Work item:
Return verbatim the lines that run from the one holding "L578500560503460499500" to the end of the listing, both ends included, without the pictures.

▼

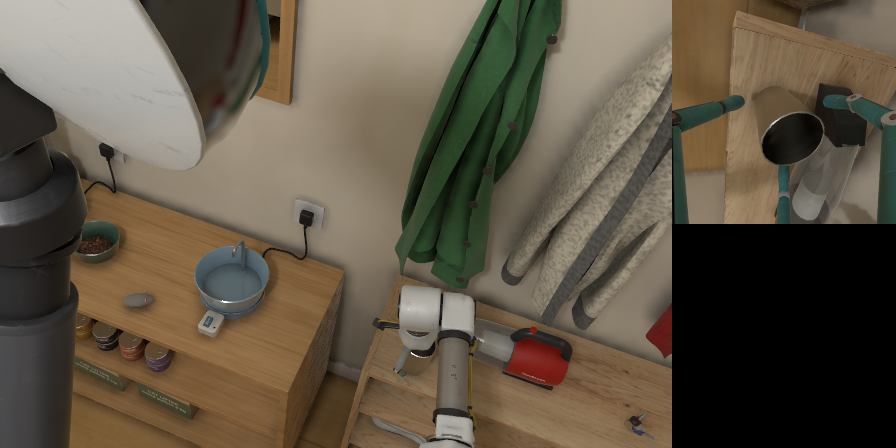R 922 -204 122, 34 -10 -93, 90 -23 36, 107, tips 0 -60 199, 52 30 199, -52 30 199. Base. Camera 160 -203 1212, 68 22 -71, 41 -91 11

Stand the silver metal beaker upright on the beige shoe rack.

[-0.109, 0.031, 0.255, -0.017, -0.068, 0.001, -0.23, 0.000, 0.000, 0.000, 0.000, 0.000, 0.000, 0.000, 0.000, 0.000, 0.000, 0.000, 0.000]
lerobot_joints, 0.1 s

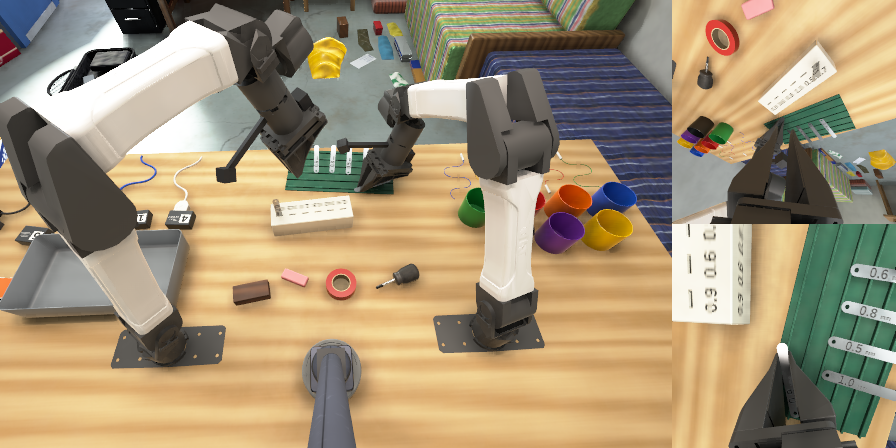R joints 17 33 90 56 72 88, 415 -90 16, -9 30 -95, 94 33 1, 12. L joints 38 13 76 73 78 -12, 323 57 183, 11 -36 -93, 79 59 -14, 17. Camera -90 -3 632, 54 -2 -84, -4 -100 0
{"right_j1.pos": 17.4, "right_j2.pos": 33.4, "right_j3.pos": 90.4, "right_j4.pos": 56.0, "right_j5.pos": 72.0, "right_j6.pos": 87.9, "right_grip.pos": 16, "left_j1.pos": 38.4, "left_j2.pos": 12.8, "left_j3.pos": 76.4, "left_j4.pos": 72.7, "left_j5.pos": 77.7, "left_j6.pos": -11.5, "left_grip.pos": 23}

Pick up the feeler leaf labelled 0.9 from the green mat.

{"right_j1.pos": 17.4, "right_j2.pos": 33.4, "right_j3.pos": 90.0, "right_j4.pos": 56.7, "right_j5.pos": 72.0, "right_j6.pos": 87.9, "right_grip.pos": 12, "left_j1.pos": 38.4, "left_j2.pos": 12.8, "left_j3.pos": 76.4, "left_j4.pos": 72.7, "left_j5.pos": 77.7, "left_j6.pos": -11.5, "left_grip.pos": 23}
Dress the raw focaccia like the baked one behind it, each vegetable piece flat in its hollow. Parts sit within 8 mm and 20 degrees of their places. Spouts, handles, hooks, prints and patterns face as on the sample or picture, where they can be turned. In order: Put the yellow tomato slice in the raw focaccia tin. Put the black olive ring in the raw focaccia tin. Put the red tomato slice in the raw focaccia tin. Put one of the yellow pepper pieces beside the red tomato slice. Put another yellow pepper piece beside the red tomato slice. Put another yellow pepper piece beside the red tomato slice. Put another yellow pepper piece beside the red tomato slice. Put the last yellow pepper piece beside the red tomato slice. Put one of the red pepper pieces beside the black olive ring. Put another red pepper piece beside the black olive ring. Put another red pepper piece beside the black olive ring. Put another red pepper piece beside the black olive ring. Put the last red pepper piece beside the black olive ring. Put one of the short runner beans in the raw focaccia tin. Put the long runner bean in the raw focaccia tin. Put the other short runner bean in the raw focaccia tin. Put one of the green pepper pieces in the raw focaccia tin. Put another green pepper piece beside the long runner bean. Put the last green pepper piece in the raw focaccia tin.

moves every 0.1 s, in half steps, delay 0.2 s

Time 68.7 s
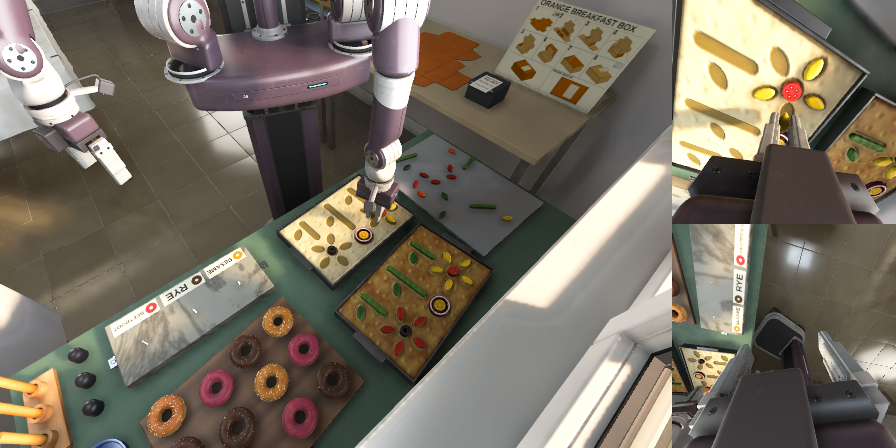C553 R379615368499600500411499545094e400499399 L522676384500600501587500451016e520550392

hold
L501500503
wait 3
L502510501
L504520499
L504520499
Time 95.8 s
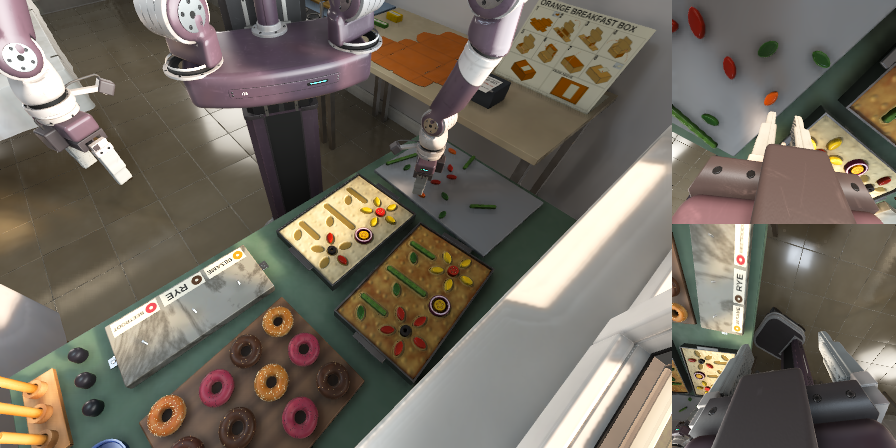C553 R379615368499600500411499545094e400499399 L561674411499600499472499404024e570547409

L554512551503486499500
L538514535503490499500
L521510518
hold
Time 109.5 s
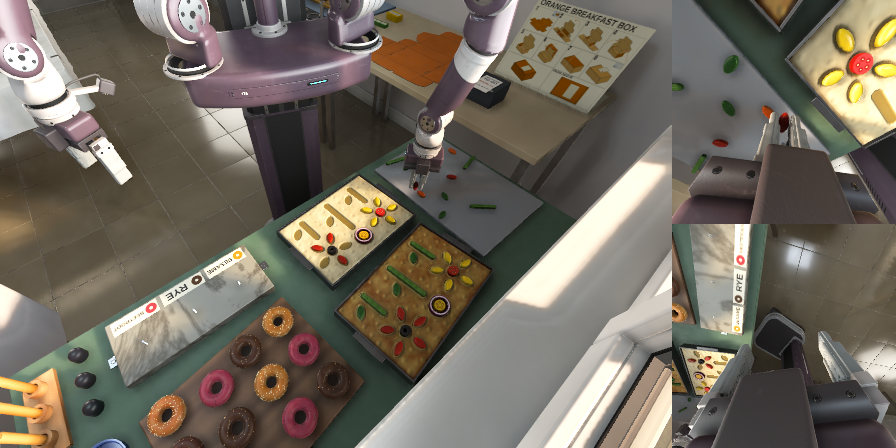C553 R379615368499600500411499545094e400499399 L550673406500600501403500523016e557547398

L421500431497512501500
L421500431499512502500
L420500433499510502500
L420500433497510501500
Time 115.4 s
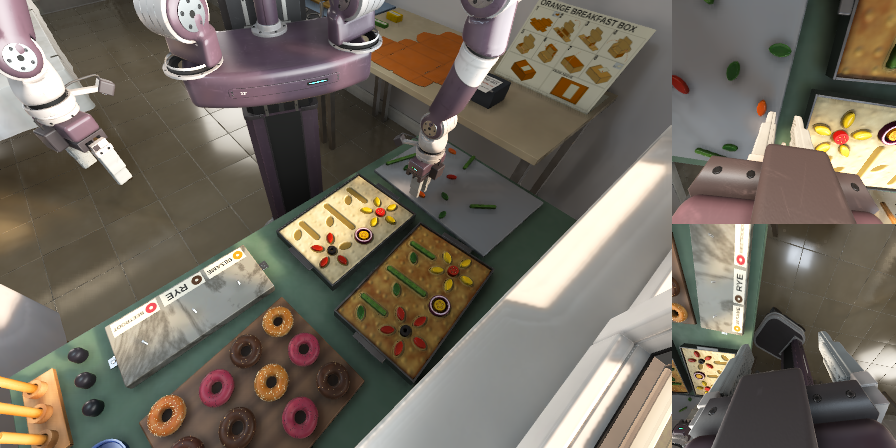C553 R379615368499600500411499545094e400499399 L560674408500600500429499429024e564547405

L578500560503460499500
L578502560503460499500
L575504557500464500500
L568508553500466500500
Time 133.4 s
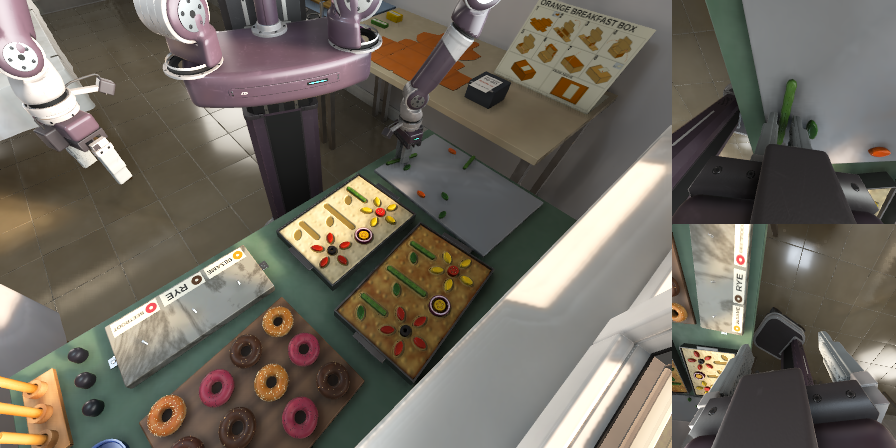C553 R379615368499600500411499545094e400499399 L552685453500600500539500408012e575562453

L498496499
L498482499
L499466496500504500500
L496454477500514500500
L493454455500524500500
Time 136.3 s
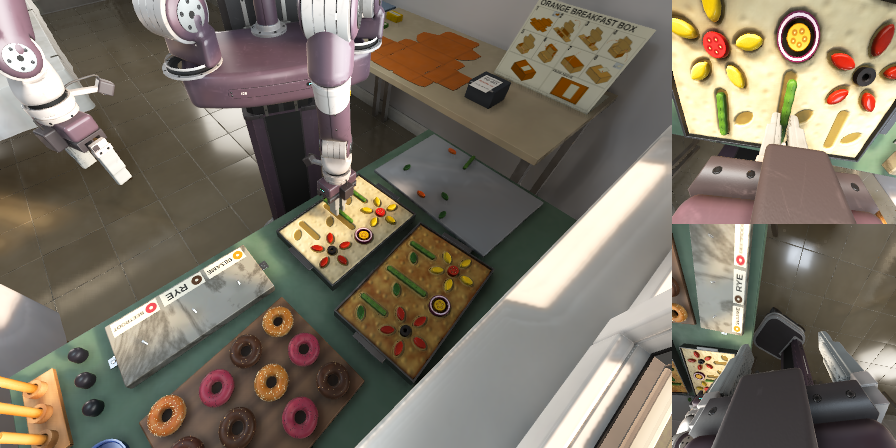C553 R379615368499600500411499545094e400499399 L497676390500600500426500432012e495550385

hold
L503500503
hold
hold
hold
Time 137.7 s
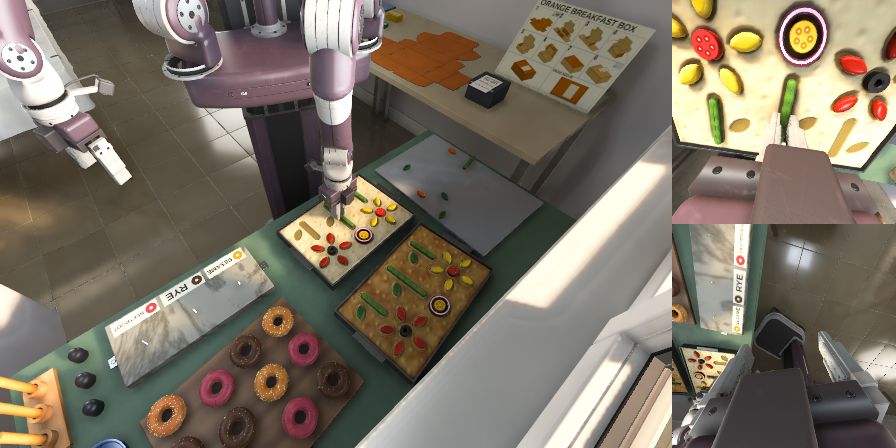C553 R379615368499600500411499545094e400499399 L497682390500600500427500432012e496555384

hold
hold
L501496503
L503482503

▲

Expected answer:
L578500560503460499500
L578502560503460499500
L575504557500464500500
L568508553500466500500
Time 133.4 s
C553 R379615368499600500411499545094e400499399 L552685453500600500539500408012e575562453

L498496499
L498482499
L499466496500504500500
L496454477500514500500
L493454455500524500500
Time 136.3 s
C553 R379615368499600500411499545094e400499399 L497676390500600500426500432012e495550385

hold
L503500503
hold
hold
hold
Time 137.7 s
C553 R379615368499600500411499545094e400499399 L497682390500600500427500432012e496555384

hold
hold
L501496503
L503482503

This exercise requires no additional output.